Потом зима понемногу стала сдавать. На буграх появились тёмные прогалинки. В степи подуло тёплым ветром. В марте в ветлах на берегу Урала загорлопанили грачи. К берегу постепенно пробирались первые тёплые ручьи. Солнце в полдень поднималось высоко, сильно припекало. Опытные плотинные мастера внимательно поглядывали на реку и вздыхали:

— Вот-вот тронется лёд! Пойдут с гор вешние воды!

Тревога их была понятна. На строительной площадке за год понастроились бараки, землянки, тут проходила железная дорога, работал полным ходом бетонный завод, протягивали железные руки экскаваторы. Много выше разобрали старую станицу Магнитную, переселив жителей в сторону от будущего пруда.

Груды строительного материала и лома лежали здесь, скопившись за долгую зиму. Сейчас в водополье всё это пространство должно было уйти под воду. На этом обширном месте разольётся огромное озеро площадью в тринадцать квадратных километров.

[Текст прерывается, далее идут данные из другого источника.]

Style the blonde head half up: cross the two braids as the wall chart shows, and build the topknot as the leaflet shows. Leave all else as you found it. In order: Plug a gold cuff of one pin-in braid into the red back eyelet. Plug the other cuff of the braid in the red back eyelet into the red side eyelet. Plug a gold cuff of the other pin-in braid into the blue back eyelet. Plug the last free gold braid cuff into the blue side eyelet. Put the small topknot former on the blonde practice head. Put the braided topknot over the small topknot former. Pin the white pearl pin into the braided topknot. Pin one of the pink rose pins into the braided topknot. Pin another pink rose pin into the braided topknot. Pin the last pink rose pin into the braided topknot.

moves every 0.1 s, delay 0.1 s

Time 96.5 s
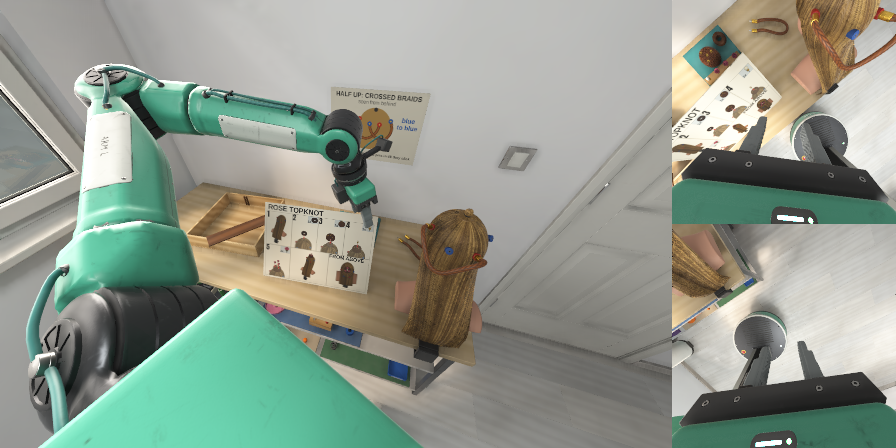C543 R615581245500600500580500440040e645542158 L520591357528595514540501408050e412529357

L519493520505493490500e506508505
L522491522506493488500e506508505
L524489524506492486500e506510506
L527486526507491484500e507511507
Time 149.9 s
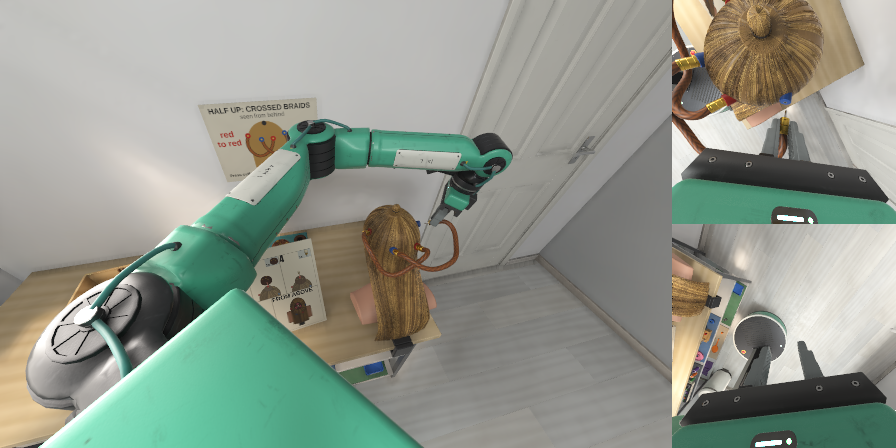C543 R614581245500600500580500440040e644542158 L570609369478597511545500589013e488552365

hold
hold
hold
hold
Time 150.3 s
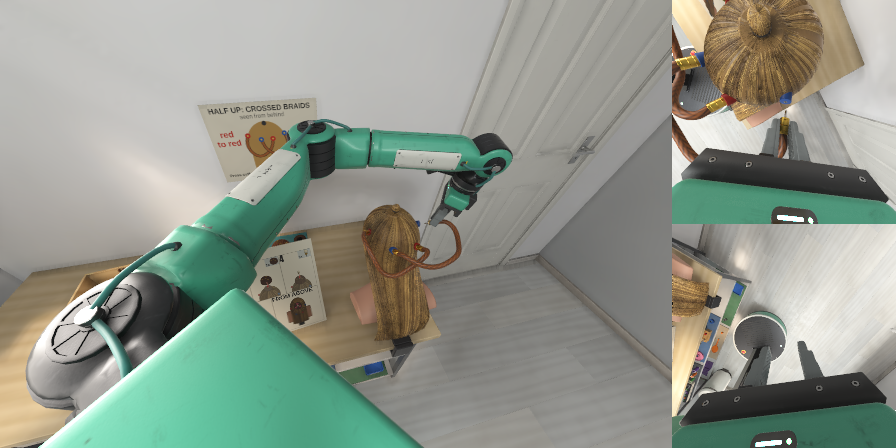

Лёд на Урале посинел, у забережьев заблестели обширные полыньи, в них отражалось голубое небо, бегущие лёгкие облачинки. Воздух стал прозрачен. На берегу в эту пору начался аврал: все до одного очищали от бараков и строительного материала дно будущего заводского пруда. Тащили на себе брёвна, доски, железо, инструменты. Грузовики тарахтели день и ночь, вывозя всё ценное на высокие места. На плотине была своя забота, техники проверяли в последний раз её устойчивость.

С верхов быстро прибывала вода, она захлёстывала лёд, кружила водоворотами. Ударники не страшились, лезли в воду и вывозили на тачках последнее ценное имущество. На берегу толпился народ, все наблюдали невидимый бой человека с водной стихией. Уже темнело. По реке и по долине заскользили яркие лучи прожекторов. У плотины раздался треск, он гулко раскатился по реке: началась первая подвижка льда. Вспененные потоки бурно вливались в долину. По пояс в бушующей воде высокий сильный бетонщик вывез последнюю тачку с подобранным добром.

Над степью простиралась тихая ночь. Крупные звёзды струили мерцающий свет. Среди настороженного безмолвия тронулась река. Лёд глыбами налезал на плотину, вода кипела, кружилась, но крепкая бетонная преграда устояла. Высокие воды бросились на берега, разлились по долине.

Первые лучи солнца заиграли на широком водном просторе, который раскинулся перед плотиной. Огромное серебристое озеро играло там, где только ещё вчера работали строители. Весь берег был усыпан людьми, смотревшими на дело своих рук. Было светло и радостно на душе. Только в стороне от толпы строительных рабочих стояла группа казачек и горько плакала, смотря, как ходят волны на том месте, где недавно стояла Магнитная.

— Погребли, навсегда погребли нашу станицу! — шептала одна из них и кончиком платка утирала слёзы…

Остаётся досказать немногое. Совсем недавно, после долгих блужданий по стране, я подъезжал к станции Магнитогорск. Над степью простиралась ночь. И там, где всегда в ночную пору раньше был мрак, сейчас переливался электрическими огнями большой город. Яркое зарево сияло над Уралом-рекой. Гирлянды огней тянулись вдаль, указывая на проспекты, сильные прожектора прорезали тьму, освещая стройку, которая шла днём и ночью. Скорый московский поезд стал вздрагивать на стыках стрелок. Под окнами на освещенных путях промелькнули вереницы груженых вагонов. Ими были забиты все пути. Свистели гудки маневровых паровозов. Навстречу подплывал освещенный вокзал. Замедляя ход, поезд мягко остановился у станции. Нас охватила обычная вокзальная суета. Как и везде на вокзалах, здесь можно было встретить самую разнообразную публику. Все они стремились в город, который носил имя Магнитогорск. Нас поджидала машина. И мы поехали по широкой улице, освещенной электричеством. Навстречу неслись трамваи, бежали автобусы. Была обычная оживлённая суета крупного заводского центра. Над долиной Урала стоял неясный гул, — во всю мощь дышал металлургический завод.